La única ausencia que realmente le preocupa es la de la mujer que lo cuidó con tanta dedicación y destreza. Él no sabe su nombre, pero aún así ella se había asegurado de que pasara su convalecencia más o menos decentemente. Ahora, sin embargo, la mujer se ha esfumado sin dejar rastros. Con la luna llena como única luz, el hombre se levanta con mucho esfuerzo y, mientras se acerca a la ventana, comienza a sentir una presión punzante en su rostro. La marca del cazador está ardiendo con un calor insoportable, como si estuvieran presionando hierro fundido contra su piel. A medida que la agonía aumenta, se tambalea, pierde el equilibrio y se desploma en el suelo, de rodillas, jadeando fuertemente.

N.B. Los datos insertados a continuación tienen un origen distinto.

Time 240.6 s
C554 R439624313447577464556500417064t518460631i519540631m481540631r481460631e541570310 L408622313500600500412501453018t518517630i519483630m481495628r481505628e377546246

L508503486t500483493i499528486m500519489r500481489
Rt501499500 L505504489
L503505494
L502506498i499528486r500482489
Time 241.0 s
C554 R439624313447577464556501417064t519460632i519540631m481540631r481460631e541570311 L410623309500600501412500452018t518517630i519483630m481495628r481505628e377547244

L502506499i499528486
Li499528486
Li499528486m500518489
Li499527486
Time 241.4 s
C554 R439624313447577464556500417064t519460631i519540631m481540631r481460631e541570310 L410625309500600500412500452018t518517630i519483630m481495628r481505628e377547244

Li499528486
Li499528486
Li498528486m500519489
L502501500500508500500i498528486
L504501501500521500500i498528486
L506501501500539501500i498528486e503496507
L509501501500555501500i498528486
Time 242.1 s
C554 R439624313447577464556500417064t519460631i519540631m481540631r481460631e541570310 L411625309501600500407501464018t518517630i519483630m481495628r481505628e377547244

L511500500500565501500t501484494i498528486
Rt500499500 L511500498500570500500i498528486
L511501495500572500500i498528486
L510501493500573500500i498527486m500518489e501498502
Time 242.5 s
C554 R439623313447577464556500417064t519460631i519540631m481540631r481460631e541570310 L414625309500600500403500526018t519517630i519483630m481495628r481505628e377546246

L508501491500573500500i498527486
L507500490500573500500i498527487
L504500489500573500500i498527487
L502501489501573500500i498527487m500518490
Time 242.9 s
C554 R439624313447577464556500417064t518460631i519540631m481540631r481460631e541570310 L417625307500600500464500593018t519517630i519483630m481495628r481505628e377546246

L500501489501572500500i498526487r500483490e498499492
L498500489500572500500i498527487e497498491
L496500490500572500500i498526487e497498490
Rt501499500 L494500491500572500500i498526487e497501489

Yoriichi intenta erguirse, pero su debilidad es tal que no consigue hacerlo. Se ve obligado a apoyar su cabeza en el suelo frío y sentir el dolor cronificarse y extenderse por los distintos puntos de su cuerpo. Con cada palpitación en el lado izquierdo de su rostro, el dolor aumenta, como si las terminaciones nerviosas estallaran y se volvieran en su contra. Sus jadeos se tornan más fuertes y cada respiración duele. En algún momento, logra levantar la cabeza lo suficiente para ver su reflejo deformado en la ventana. La cicatriz brilla en rojo y el sudor le impide distinguir con claridad el rostro que lo mira de vuelta.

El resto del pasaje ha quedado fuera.